After a shooting at Planned Parenthood in Colorado Springs last week, anti-abortion activists in Florida are cancelling a rally planned at the state Capitol next week.
The Florida Family Policy Council, which was going to bus supporters from Miami and Orlando to picket the governor's office Dec. 7, has decided to push back the rally to the spring in response to the shooting that left three dead on Friday.

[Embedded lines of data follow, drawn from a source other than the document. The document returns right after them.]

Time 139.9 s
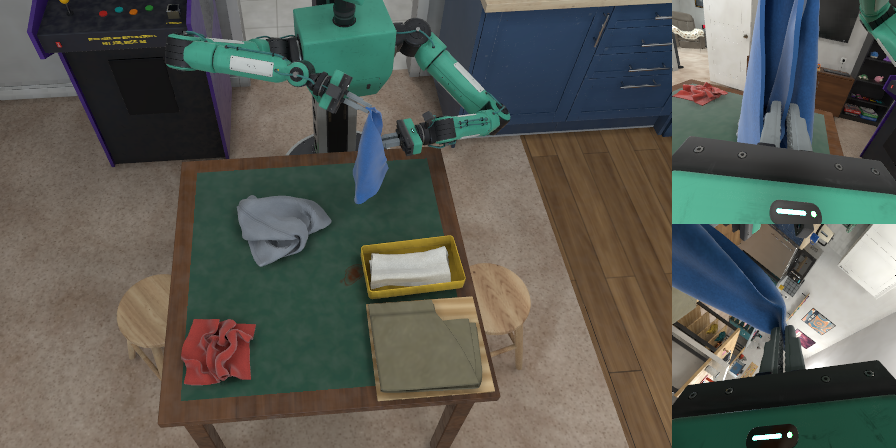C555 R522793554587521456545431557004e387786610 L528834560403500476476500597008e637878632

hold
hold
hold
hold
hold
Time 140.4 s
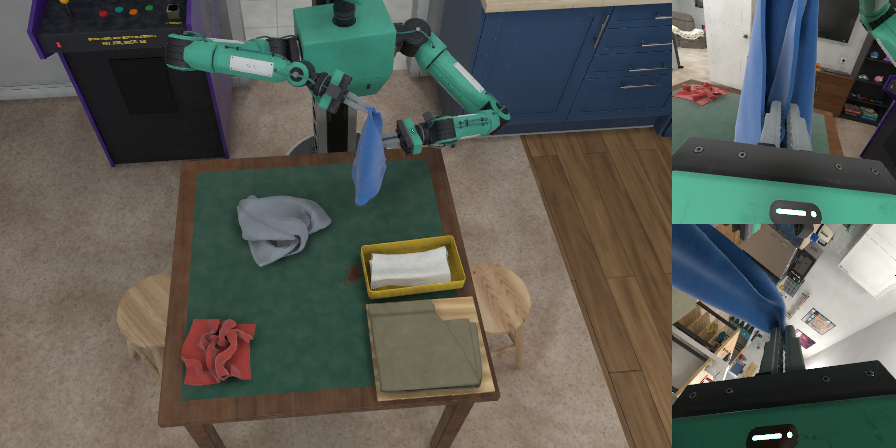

“This violent and horrifying act by someone who has a troubling and violent past, is in complete opposition to the pro-life cause,” said the group's president, John Stemberger, in a statement Monday. “We believe that we must continue promoting the pro-life message and reiterate the concern we have for every human life including the victims of this tragedy."
Stemberger and his supporters have been calling on Gov. Rick Scott to cancel contracts with Planned Parenthood that require the state to match some federal Medicaid funds.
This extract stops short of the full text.